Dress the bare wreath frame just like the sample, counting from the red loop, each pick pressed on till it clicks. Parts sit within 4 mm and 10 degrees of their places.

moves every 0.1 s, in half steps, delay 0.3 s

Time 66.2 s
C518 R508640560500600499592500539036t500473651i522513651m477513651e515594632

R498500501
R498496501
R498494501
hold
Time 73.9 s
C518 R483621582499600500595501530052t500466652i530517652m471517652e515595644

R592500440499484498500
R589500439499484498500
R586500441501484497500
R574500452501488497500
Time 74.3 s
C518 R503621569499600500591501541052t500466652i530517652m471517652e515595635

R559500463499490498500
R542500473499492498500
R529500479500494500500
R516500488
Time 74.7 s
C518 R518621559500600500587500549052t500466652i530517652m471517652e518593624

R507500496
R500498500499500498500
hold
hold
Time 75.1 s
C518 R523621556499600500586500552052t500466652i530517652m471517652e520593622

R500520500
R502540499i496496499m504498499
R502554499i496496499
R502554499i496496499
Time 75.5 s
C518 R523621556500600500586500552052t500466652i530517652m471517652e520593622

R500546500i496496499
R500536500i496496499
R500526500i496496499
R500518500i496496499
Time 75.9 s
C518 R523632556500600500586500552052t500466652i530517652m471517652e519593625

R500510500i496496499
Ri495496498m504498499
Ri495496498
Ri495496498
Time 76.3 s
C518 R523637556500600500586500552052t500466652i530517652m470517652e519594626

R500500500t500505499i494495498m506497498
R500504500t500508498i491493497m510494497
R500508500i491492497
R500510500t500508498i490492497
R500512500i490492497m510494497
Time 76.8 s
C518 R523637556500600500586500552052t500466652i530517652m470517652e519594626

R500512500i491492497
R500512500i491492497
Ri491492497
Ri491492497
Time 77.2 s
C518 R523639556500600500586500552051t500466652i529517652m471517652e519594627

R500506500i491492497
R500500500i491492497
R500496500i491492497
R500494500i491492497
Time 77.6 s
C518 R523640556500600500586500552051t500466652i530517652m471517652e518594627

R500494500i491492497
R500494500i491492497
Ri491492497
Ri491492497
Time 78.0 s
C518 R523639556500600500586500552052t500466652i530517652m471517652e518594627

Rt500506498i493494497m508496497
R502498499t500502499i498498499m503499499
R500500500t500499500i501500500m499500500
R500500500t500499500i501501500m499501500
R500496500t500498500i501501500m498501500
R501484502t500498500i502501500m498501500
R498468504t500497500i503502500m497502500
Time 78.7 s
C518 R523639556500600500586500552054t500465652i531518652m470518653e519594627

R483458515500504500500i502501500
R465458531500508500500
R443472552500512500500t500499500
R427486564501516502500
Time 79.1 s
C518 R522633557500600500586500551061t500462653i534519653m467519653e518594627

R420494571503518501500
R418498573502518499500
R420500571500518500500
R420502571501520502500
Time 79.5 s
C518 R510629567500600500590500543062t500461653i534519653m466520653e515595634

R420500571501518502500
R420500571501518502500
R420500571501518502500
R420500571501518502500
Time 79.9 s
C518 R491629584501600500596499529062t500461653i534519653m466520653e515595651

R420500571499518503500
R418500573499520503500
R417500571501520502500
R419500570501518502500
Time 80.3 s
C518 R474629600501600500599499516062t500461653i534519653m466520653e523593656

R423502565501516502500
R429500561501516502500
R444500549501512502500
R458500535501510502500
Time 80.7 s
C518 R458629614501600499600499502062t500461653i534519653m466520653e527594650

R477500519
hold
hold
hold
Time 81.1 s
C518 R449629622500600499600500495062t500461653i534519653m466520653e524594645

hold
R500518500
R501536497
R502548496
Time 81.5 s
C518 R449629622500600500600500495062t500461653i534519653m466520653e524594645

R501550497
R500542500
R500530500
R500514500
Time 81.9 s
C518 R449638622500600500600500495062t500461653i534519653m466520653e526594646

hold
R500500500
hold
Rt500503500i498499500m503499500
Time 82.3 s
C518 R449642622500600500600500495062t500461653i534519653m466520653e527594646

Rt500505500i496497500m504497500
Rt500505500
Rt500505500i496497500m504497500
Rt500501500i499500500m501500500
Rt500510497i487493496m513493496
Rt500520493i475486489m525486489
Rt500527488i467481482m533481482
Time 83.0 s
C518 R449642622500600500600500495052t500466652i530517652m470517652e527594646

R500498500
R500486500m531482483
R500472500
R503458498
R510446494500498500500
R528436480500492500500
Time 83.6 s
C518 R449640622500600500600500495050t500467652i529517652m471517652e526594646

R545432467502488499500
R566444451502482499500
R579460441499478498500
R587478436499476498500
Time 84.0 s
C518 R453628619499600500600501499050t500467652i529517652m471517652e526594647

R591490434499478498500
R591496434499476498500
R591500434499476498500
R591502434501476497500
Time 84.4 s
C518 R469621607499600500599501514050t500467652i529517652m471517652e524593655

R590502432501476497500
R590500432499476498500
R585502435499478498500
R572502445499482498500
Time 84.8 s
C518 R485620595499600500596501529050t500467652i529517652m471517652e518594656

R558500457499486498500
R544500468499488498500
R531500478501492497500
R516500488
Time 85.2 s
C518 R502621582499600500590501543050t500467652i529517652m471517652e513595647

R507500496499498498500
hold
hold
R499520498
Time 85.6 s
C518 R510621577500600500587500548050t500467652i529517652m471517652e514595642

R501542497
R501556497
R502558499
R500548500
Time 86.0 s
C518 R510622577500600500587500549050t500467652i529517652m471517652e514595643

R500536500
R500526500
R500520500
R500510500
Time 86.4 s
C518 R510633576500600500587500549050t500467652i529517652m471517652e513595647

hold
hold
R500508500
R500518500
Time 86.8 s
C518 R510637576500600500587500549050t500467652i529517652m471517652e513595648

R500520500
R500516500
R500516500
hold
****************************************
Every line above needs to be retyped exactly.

Dress the bare wreath frame just like the sample, counting from the red loop, each pick pressed on till it clicks. Parts sit within 4 mm and 10 degrees of their places.

moves every 0.1 s, in half steps, delay 0.3 s

Time 66.2 s
C518 R508640560500600499592500539036t500473651i522513651m477513651e515594632

R498500501
R498496501
R498494501
hold
Time 73.9 s
C518 R483621582499600500595501530052t500466652i530517652m471517652e515595644

R592500440499484498500
R589500439499484498500
R586500441501484497500
R574500452501488497500
Time 74.3 s
C518 R503621569499600500591501541052t500466652i530517652m471517652e515595635

R559500463499490498500
R542500473499492498500
R529500479500494500500
R516500488
Time 74.7 s
C518 R518621559500600500587500549052t500466652i530517652m471517652e518593624

R507500496
R500498500499500498500
hold
hold
Time 75.1 s
C518 R523621556499600500586500552052t500466652i530517652m471517652e520593622

R500520500
R502540499i496496499m504498499
R502554499i496496499
R502554499i496496499
Time 75.5 s
C518 R523621556500600500586500552052t500466652i530517652m471517652e520593622

R500546500i496496499
R500536500i496496499
R500526500i496496499
R500518500i496496499
Time 75.9 s
C518 R523632556500600500586500552052t500466652i530517652m471517652e519593625

R500510500i496496499
Ri495496498m504498499
Ri495496498
Ri495496498
Time 76.3 s
C518 R523637556500600500586500552052t500466652i530517652m470517652e519594626

R500500500t500505499i494495498m506497498
R500504500t500508498i491493497m510494497
R500508500i491492497
R500510500t500508498i490492497
R500512500i490492497m510494497
Time 76.8 s
C518 R523637556500600500586500552052t500466652i530517652m470517652e519594626

R500512500i491492497
R500512500i491492497
Ri491492497
Ri491492497
Time 77.2 s
C518 R523639556500600500586500552051t500466652i529517652m471517652e519594627

R500506500i491492497
R500500500i491492497
R500496500i491492497
R500494500i491492497
Time 77.6 s
C518 R523640556500600500586500552051t500466652i530517652m471517652e518594627

R500494500i491492497
R500494500i491492497
Ri491492497
Ri491492497
Time 78.0 s
C518 R523639556500600500586500552052t500466652i530517652m471517652e518594627

Rt500506498i493494497m508496497
R502498499t500502499i498498499m503499499
R500500500t500499500i501500500m499500500
R500500500t500499500i501501500m499501500
R500496500t500498500i501501500m498501500
R501484502t500498500i502501500m498501500
R498468504t500497500i503502500m497502500
Time 78.7 s
C518 R523639556500600500586500552054t500465652i531518652m470518653e519594627

R483458515500504500500i502501500
R465458531500508500500
R443472552500512500500t500499500
R427486564501516502500
Time 79.1 s
C518 R522633557500600500586500551061t500462653i534519653m467519653e518594627

R420494571503518501500
R418498573502518499500
R420500571500518500500
R420502571501520502500
Time 79.5 s
C518 R510629567500600500590500543062t500461653i534519653m466520653e515595634

R420500571501518502500
R420500571501518502500
R420500571501518502500
R420500571501518502500
Time 79.9 s
C518 R491629584501600500596499529062t500461653i534519653m466520653e515595651

R420500571499518503500
R418500573499520503500
R417500571501520502500
R419500570501518502500
Time 80.3 s
C518 R474629600501600500599499516062t500461653i534519653m466520653e523593656

R423502565501516502500
R429500561501516502500
R444500549501512502500
R458500535501510502500
Time 80.7 s
C518 R458629614501600499600499502062t500461653i534519653m466520653e527594650

R477500519
hold
hold
hold
Time 81.1 s
C518 R449629622500600499600500495062t500461653i534519653m466520653e524594645

hold
R500518500
R501536497
R502548496
Time 81.5 s
C518 R449629622500600500600500495062t500461653i534519653m466520653e524594645

R501550497
R500542500
R500530500
R500514500
Time 81.9 s
C518 R449638622500600500600500495062t500461653i534519653m466520653e526594646

hold
R500500500
hold
Rt500503500i498499500m503499500
Time 82.3 s
C518 R449642622500600500600500495062t500461653i534519653m466520653e527594646

Rt500505500i496497500m504497500
Rt500505500
Rt500505500i496497500m504497500
Rt500501500i499500500m501500500
Rt500510497i487493496m513493496
Rt500520493i475486489m525486489
Rt500527488i467481482m533481482
Time 83.0 s
C518 R449642622500600500600500495052t500466652i530517652m470517652e527594646

R500498500
R500486500m531482483
R500472500
R503458498
R510446494500498500500
R528436480500492500500
Time 83.6 s
C518 R449640622500600500600500495050t500467652i529517652m471517652e526594646

R545432467502488499500
R566444451502482499500
R579460441499478498500
R587478436499476498500
Time 84.0 s
C518 R453628619499600500600501499050t500467652i529517652m471517652e526594647

R591490434499478498500
R591496434499476498500
R591500434499476498500
R591502434501476497500
Time 84.4 s
C518 R469621607499600500599501514050t500467652i529517652m471517652e524593655

R590502432501476497500
R590500432499476498500
R585502435499478498500
R572502445499482498500
Time 84.8 s
C518 R485620595499600500596501529050t500467652i529517652m471517652e518594656

R558500457499486498500
R544500468499488498500
R531500478501492497500
R516500488
Time 85.2 s
C518 R502621582499600500590501543050t500467652i529517652m471517652e513595647

R507500496499498498500
hold
hold
R499520498
Time 85.6 s
C518 R510621577500600500587500548050t500467652i529517652m471517652e514595642

R501542497
R501556497
R502558499
R500548500
Time 86.0 s
C518 R510622577500600500587500549050t500467652i529517652m471517652e514595643

R500536500
R500526500
R500520500
R500510500
Time 86.4 s
C518 R510633576500600500587500549050t500467652i529517652m471517652e513595647

hold
hold
R500508500
R500518500
Time 86.8 s
C518 R510637576500600500587500549050t500467652i529517652m471517652e513595648

R500520500
R500516500
R500516500
hold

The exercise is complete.